Europese beurzen licht in het rood
De Europese beurzen stonden dinsdag licht in het rood. Tegenvallende industriecijfers uit China zorgden voor koersdruk bij grondstofbedrijven. Beleggers hielden verder de blik gericht op de Federal Reserve, die later op de dag begint aan zijn tweedaagse beleidsvergadering. Op de dag van het Amerikaanse rentebesluit zijn de Euronext-markten gesloten vanwege de Dag van de Arbeid.
De AEX-index op Beursplein 5 noteerde rond het middaguur 0,1 procent in de min op 567,38 punten. De MidKap zakte 0,6 procent tot 815,26 punten. De beurzen in Frankfurt, Londen en Parijs verloren tot 0,4 procent.

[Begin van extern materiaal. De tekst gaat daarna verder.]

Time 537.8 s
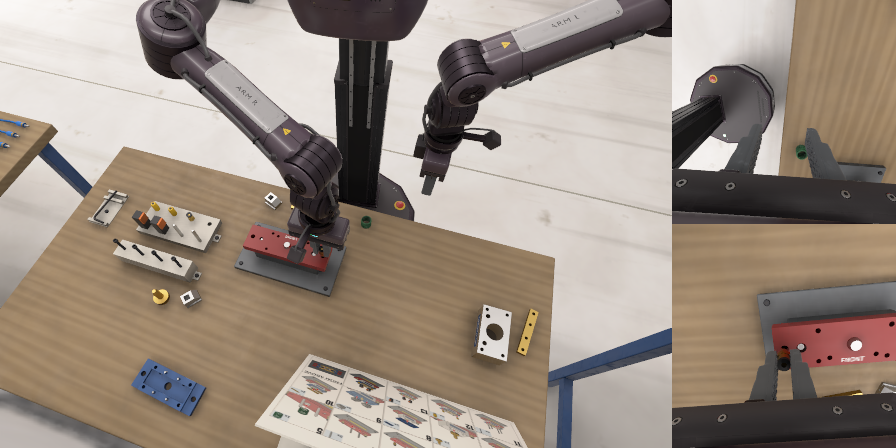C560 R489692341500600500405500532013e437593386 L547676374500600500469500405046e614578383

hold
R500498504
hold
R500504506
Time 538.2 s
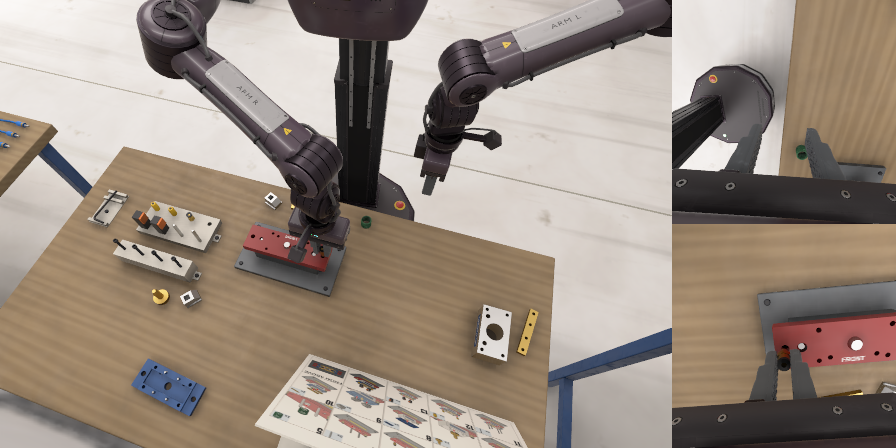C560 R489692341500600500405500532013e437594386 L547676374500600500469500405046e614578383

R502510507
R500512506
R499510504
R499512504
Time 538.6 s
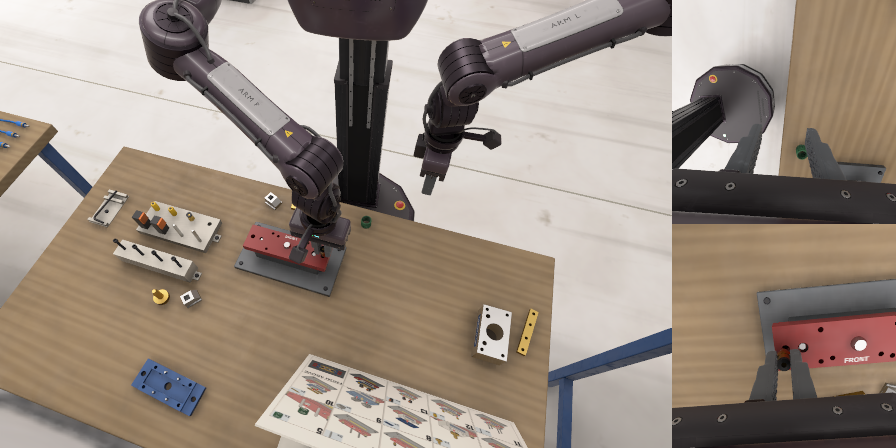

Staalconcern ArcelorMittal kampte met de afzwakkende bedrijvigheid in de Chinese industrie en was de grootste daler bij de hoofdfondsen met een verlies van 1,5 procent. Zorgtechnologiebedrijf Philips ging aan kop met een plus van 1,5 procent. In de MidKap noteerden chipbedrijf Besi (min 6,7 procent), vastgoedbedrijf Wereldhave (min 1,5 procent) en optiekketen GrandVision (min 0,8 procent) ex-dividend. Sterkste stijger was verlichtingsbedrijf Signify met een plus van 2,4 procent.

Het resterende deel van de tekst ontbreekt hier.